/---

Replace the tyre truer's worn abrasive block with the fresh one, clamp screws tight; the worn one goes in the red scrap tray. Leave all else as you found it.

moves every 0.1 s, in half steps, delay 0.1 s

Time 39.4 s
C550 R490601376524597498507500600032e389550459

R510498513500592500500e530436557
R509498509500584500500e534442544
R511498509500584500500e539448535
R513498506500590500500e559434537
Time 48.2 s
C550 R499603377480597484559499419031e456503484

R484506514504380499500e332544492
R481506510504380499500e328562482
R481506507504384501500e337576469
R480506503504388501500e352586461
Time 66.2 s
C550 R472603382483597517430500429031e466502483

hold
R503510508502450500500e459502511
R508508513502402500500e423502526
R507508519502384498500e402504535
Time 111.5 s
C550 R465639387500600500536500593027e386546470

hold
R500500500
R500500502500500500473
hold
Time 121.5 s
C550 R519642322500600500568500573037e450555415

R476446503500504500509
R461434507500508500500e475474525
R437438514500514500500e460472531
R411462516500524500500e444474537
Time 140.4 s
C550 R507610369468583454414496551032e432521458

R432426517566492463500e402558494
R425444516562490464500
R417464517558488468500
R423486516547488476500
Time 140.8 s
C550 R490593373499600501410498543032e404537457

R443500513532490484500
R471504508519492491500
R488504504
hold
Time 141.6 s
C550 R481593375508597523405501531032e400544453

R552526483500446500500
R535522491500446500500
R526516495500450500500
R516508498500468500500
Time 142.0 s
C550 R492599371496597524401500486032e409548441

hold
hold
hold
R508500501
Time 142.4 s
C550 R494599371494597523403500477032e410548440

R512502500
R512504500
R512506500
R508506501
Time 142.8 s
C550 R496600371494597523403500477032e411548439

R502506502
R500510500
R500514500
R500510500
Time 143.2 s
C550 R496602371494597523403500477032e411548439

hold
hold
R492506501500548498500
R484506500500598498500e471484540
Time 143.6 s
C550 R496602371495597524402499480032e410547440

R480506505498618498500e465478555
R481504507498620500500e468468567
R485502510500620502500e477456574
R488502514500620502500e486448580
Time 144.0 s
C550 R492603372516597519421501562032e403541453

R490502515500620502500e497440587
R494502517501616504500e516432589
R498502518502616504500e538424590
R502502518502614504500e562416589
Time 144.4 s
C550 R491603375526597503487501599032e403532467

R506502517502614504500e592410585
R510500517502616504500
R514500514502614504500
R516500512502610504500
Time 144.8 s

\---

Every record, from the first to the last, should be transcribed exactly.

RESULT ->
Replace the tyre truer's worn abrasive block with the fresh one, clamp screws tight; the worn one goes in the red scrap tray. Leave all else as you found it.

moves every 0.1 s, in half steps, delay 0.1 s

Time 39.4 s
C550 R490601376524597498507500600032e389550459

R510498513500592500500e530436557
R509498509500584500500e534442544
R511498509500584500500e539448535
R513498506500590500500e559434537
Time 48.2 s
C550 R499603377480597484559499419031e456503484

R484506514504380499500e332544492
R481506510504380499500e328562482
R481506507504384501500e337576469
R480506503504388501500e352586461
Time 66.2 s
C550 R472603382483597517430500429031e466502483

hold
R503510508502450500500e459502511
R508508513502402500500e423502526
R507508519502384498500e402504535
Time 111.5 s
C550 R465639387500600500536500593027e386546470

hold
R500500500
R500500502500500500473
hold
Time 121.5 s
C550 R519642322500600500568500573037e450555415

R476446503500504500509
R461434507500508500500e475474525
R437438514500514500500e460472531
R411462516500524500500e444474537
Time 140.4 s
C550 R507610369468583454414496551032e432521458

R432426517566492463500e402558494
R425444516562490464500
R417464517558488468500
R423486516547488476500
Time 140.8 s
C550 R490593373499600501410498543032e404537457

R443500513532490484500
R471504508519492491500
R488504504
hold
Time 141.6 s
C550 R481593375508597523405501531032e400544453

R552526483500446500500
R535522491500446500500
R526516495500450500500
R516508498500468500500
Time 142.0 s
C550 R492599371496597524401500486032e409548441

hold
hold
hold
R508500501
Time 142.4 s
C550 R494599371494597523403500477032e410548440

R512502500
R512504500
R512506500
R508506501
Time 142.8 s
C550 R496600371494597523403500477032e411548439

R502506502
R500510500
R500514500
R500510500
Time 143.2 s
C550 R496602371494597523403500477032e411548439

hold
hold
R492506501500548498500
R484506500500598498500e471484540
Time 143.6 s
C550 R496602371495597524402499480032e410547440

R480506505498618498500e465478555
R481504507498620500500e468468567
R485502510500620502500e477456574
R488502514500620502500e486448580
Time 144.0 s
C550 R492603372516597519421501562032e403541453

R490502515500620502500e497440587
R494502517501616504500e516432589
R498502518502616504500e538424590
R502502518502614504500e562416589
Time 144.4 s
C550 R491603375526597503487501599032e403532467

R506502517502614504500e592410585
R510500517502616504500
R514500514502614504500
R516500512502610504500
Time 144.8 s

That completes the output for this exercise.